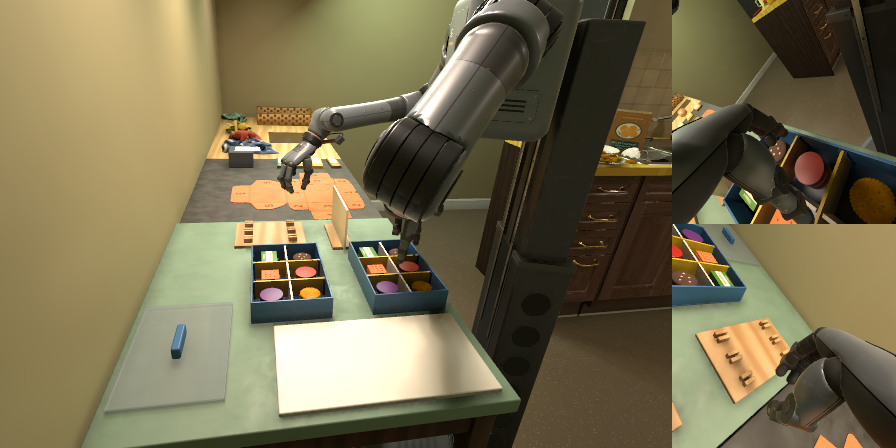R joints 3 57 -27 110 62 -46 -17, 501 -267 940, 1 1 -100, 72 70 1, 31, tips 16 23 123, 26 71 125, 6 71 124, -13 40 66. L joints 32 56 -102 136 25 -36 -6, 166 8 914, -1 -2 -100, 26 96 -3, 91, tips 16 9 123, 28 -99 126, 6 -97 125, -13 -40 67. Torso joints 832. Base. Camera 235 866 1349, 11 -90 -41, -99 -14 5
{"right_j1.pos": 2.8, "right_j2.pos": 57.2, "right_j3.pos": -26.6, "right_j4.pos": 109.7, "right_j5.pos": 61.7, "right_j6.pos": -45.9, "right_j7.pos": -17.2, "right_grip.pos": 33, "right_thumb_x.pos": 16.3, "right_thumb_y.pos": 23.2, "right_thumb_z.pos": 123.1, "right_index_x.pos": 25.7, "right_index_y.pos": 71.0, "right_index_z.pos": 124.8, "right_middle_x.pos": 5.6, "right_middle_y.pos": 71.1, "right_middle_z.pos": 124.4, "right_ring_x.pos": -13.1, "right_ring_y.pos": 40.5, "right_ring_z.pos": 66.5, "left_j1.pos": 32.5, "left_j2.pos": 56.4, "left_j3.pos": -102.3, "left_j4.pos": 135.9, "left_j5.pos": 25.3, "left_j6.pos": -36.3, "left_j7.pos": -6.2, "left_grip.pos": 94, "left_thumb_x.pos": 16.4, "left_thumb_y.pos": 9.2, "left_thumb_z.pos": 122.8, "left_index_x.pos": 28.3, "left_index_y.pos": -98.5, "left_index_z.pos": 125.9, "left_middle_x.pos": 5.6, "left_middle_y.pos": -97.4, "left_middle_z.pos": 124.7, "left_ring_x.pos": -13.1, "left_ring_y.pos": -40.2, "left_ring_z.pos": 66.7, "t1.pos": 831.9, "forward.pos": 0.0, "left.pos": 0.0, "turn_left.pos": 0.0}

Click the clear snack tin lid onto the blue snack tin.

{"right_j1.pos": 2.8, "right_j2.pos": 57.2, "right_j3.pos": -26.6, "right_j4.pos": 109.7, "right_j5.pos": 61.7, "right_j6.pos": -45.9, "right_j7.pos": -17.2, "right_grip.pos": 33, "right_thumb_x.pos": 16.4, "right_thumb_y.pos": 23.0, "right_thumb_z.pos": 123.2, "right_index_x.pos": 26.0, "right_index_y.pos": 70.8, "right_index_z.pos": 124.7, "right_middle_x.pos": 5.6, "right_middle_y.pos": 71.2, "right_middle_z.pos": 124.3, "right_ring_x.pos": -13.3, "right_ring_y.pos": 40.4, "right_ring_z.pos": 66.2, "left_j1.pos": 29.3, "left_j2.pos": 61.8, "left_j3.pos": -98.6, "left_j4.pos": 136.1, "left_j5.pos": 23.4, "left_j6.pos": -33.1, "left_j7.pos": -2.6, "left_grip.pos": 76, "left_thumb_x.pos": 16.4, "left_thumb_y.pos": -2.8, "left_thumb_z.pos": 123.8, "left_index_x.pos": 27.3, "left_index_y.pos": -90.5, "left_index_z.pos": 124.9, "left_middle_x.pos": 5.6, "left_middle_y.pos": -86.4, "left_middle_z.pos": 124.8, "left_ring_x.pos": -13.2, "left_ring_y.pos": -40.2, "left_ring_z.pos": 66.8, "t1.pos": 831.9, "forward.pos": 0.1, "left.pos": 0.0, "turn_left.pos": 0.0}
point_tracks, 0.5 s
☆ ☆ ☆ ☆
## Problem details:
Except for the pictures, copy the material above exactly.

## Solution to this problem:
R joints 3 57 -27 110 62 -46 -17, 501 -267 940, 1 1 -100, 72 70 1, 31, tips 16 23 123, 26 71 125, 6 71 124, -13 40 66. L joints 32 56 -102 136 25 -36 -6, 166 8 914, -1 -2 -100, 26 96 -3, 91, tips 16 9 123, 28 -99 126, 6 -97 125, -13 -40 67. Torso joints 832. Base. Camera 235 866 1349, 11 -90 -41, -99 -14 5
{"right_j1.pos": 2.8, "right_j2.pos": 57.2, "right_j3.pos": -26.6, "right_j4.pos": 109.7, "right_j5.pos": 61.7, "right_j6.pos": -45.9, "right_j7.pos": -17.2, "right_grip.pos": 33, "right_thumb_x.pos": 16.3, "right_thumb_y.pos": 23.2, "right_thumb_z.pos": 123.1, "right_index_x.pos": 25.7, "right_index_y.pos": 71.0, "right_index_z.pos": 124.8, "right_middle_x.pos": 5.6, "right_middle_y.pos": 71.1, "right_middle_z.pos": 124.4, "right_ring_x.pos": -13.1, "right_ring_y.pos": 40.5, "right_ring_z.pos": 66.5, "left_j1.pos": 32.5, "left_j2.pos": 56.4, "left_j3.pos": -102.3, "left_j4.pos": 135.9, "left_j5.pos": 25.3, "left_j6.pos": -36.3, "left_j7.pos": -6.2, "left_grip.pos": 94, "left_thumb_x.pos": 16.4, "left_thumb_y.pos": 9.2, "left_thumb_z.pos": 122.8, "left_index_x.pos": 28.3, "left_index_y.pos": -98.5, "left_index_z.pos": 125.9, "left_middle_x.pos": 5.6, "left_middle_y.pos": -97.4, "left_middle_z.pos": 124.7, "left_ring_x.pos": -13.1, "left_ring_y.pos": -40.2, "left_ring_z.pos": 66.7, "t1.pos": 831.9, "forward.pos": 0.0, "left.pos": 0.0, "turn_left.pos": 0.0}

Click the clear snack tin lid onto the blue snack tin.

{"right_j1.pos": 2.8, "right_j2.pos": 57.2, "right_j3.pos": -26.6, "right_j4.pos": 109.7, "right_j5.pos": 61.7, "right_j6.pos": -45.9, "right_j7.pos": -17.2, "right_grip.pos": 33, "right_thumb_x.pos": 16.4, "right_thumb_y.pos": 23.0, "right_thumb_z.pos": 123.2, "right_index_x.pos": 26.0, "right_index_y.pos": 70.8, "right_index_z.pos": 124.7, "right_middle_x.pos": 5.6, "right_middle_y.pos": 71.2, "right_middle_z.pos": 124.3, "right_ring_x.pos": -13.3, "right_ring_y.pos": 40.4, "right_ring_z.pos": 66.2, "left_j1.pos": 29.3, "left_j2.pos": 61.8, "left_j3.pos": -98.6, "left_j4.pos": 136.1, "left_j5.pos": 23.4, "left_j6.pos": -33.1, "left_j7.pos": -2.6, "left_grip.pos": 76, "left_thumb_x.pos": 16.4, "left_thumb_y.pos": -2.8, "left_thumb_z.pos": 123.8, "left_index_x.pos": 27.3, "left_index_y.pos": -90.5, "left_index_z.pos": 124.9, "left_middle_x.pos": 5.6, "left_middle_y.pos": -86.4, "left_middle_z.pos": 124.8, "left_ring_x.pos": -13.2, "left_ring_y.pos": -40.2, "left_ring_z.pos": 66.8, "t1.pos": 831.9, "forward.pos": 0.1, "left.pos": 0.0, "turn_left.pos": 0.0}
point_tracks, 0.5 s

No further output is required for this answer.